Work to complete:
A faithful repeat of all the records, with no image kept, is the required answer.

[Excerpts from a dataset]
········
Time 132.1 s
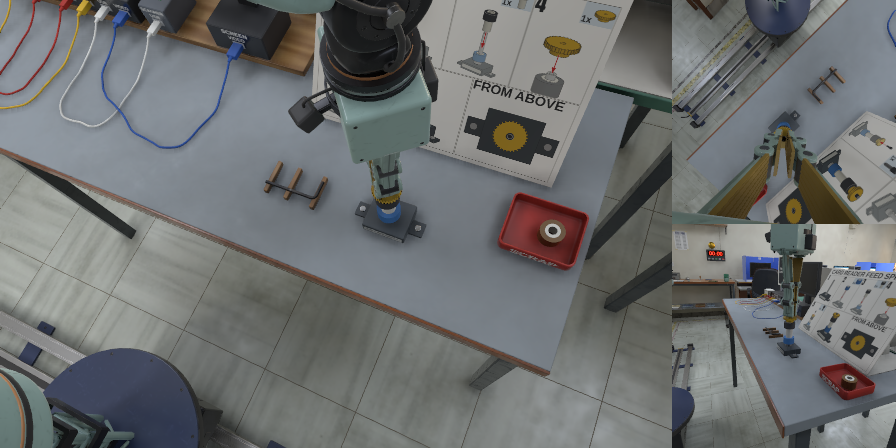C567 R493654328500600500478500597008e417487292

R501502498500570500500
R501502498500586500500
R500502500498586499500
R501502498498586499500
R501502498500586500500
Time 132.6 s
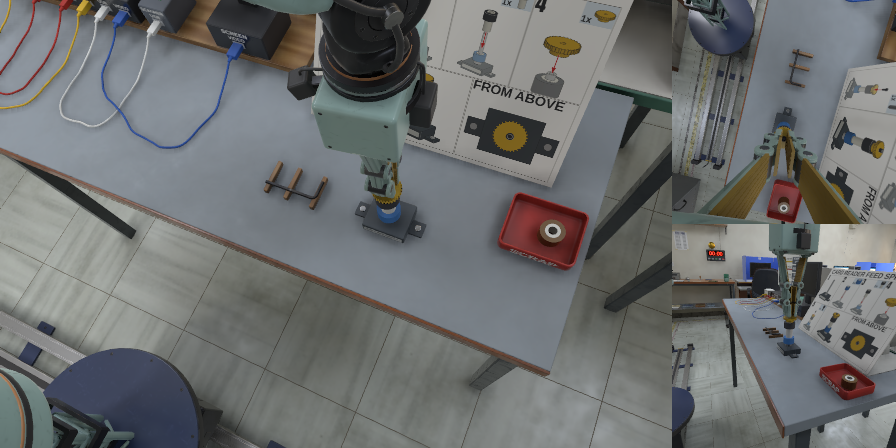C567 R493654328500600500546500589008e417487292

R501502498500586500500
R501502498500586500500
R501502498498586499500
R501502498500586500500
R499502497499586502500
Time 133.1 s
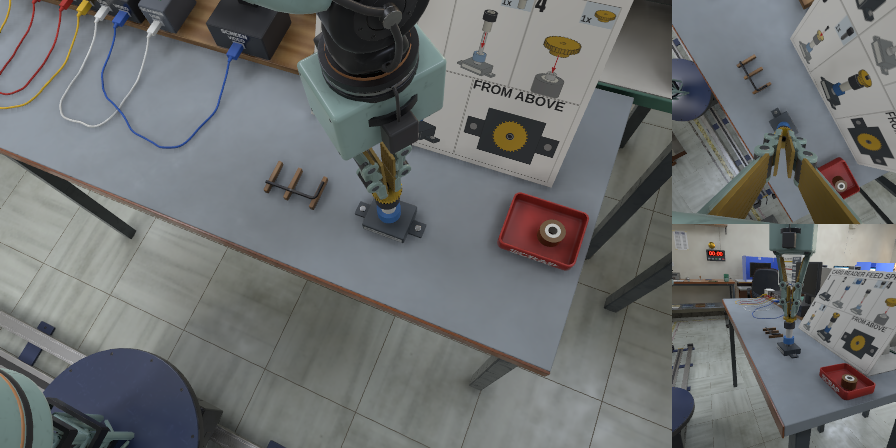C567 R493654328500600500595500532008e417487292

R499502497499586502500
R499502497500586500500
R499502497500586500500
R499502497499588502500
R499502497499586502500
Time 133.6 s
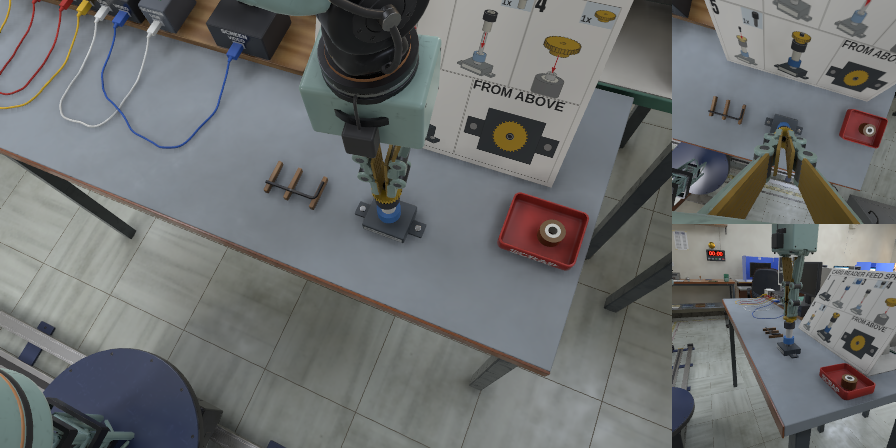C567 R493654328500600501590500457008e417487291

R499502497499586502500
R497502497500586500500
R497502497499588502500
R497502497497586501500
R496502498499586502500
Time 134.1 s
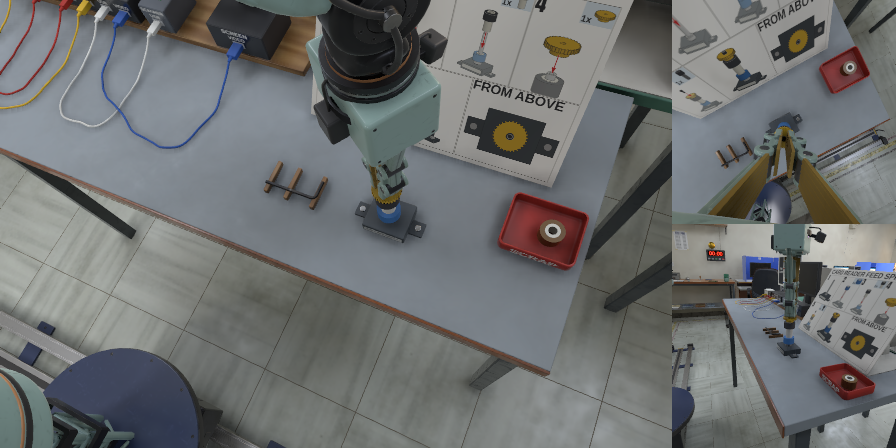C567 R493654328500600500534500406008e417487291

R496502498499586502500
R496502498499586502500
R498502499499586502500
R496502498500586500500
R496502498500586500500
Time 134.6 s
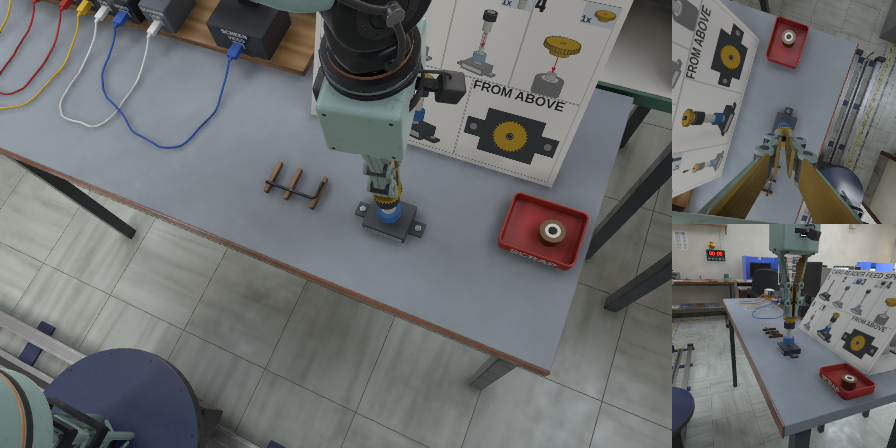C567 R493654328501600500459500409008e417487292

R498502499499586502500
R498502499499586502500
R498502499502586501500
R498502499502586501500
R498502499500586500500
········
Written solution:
Time 132.1 s
C567 R493654328500600500478500597008e417487292

R501502498500570500500
R501502498500586500500
R500502500498586499500
R501502498498586499500
R501502498500586500500
Time 132.6 s
C567 R493654328500600500546500589008e417487292

R501502498500586500500
R501502498500586500500
R501502498498586499500
R501502498500586500500
R499502497499586502500
Time 133.1 s
C567 R493654328500600500595500532008e417487292

R499502497499586502500
R499502497500586500500
R499502497500586500500
R499502497499588502500
R499502497499586502500
Time 133.6 s
C567 R493654328500600501590500457008e417487291

R499502497499586502500
R497502497500586500500
R497502497499588502500
R497502497497586501500
R496502498499586502500
Time 134.1 s
C567 R493654328500600500534500406008e417487291

R496502498499586502500
R496502498499586502500
R498502499499586502500
R496502498500586500500
R496502498500586500500
Time 134.6 s
C567 R493654328501600500459500409008e417487292

R498502499499586502500
R498502499499586502500
R498502499502586501500
R498502499502586501500
R498502499500586500500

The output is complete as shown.